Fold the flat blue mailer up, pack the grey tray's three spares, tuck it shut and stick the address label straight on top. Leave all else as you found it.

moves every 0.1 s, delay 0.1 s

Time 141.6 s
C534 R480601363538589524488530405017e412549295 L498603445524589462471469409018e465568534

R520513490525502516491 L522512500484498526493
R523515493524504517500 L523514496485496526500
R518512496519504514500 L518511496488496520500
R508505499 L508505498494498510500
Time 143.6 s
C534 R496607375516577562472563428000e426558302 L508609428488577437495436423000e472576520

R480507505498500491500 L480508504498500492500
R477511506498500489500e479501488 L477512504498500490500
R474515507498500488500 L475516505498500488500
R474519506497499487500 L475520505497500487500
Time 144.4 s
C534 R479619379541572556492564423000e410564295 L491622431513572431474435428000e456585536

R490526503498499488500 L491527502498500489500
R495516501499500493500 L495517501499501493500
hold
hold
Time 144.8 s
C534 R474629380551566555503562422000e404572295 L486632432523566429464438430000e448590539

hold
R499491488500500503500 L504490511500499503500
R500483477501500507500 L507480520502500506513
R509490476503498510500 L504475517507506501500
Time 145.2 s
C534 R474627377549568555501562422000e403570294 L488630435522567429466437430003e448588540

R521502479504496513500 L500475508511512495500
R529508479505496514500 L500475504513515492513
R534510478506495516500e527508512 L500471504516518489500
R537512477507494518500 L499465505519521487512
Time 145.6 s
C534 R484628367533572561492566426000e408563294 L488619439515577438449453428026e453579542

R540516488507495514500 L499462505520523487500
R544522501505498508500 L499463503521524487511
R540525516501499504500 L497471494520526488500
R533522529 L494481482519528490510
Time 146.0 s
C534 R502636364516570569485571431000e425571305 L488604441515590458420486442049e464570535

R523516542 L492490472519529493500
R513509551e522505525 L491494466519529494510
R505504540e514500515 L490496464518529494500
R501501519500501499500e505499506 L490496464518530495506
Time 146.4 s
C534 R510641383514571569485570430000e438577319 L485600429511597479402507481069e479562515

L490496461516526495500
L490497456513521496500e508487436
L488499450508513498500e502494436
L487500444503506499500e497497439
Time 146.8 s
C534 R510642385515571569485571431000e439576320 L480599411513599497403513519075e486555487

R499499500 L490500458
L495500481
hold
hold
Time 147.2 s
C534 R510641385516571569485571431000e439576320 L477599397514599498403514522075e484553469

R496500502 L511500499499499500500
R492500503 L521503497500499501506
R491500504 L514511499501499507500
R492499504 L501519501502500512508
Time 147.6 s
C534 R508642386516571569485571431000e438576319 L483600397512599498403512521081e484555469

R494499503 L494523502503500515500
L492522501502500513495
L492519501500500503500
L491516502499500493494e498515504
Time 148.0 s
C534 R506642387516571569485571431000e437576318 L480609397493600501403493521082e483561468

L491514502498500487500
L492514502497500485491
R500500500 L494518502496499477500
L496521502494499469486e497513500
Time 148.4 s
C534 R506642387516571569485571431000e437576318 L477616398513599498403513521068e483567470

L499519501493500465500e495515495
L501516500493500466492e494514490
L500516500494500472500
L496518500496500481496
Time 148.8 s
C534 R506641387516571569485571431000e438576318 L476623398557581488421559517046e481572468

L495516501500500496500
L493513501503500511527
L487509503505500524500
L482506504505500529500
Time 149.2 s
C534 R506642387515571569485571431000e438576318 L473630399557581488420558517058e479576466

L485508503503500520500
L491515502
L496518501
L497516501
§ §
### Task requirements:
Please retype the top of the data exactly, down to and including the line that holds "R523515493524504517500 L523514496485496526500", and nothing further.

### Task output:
Fold the flat blue mailer up, pack the grey tray's three spares, tuck it shut and stick the address label straight on top. Leave all else as you found it.

moves every 0.1 s, delay 0.1 s

Time 141.6 s
C534 R480601363538589524488530405017e412549295 L498603445524589462471469409018e465568534

R520513490525502516491 L522512500484498526493
R523515493524504517500 L523514496485496526500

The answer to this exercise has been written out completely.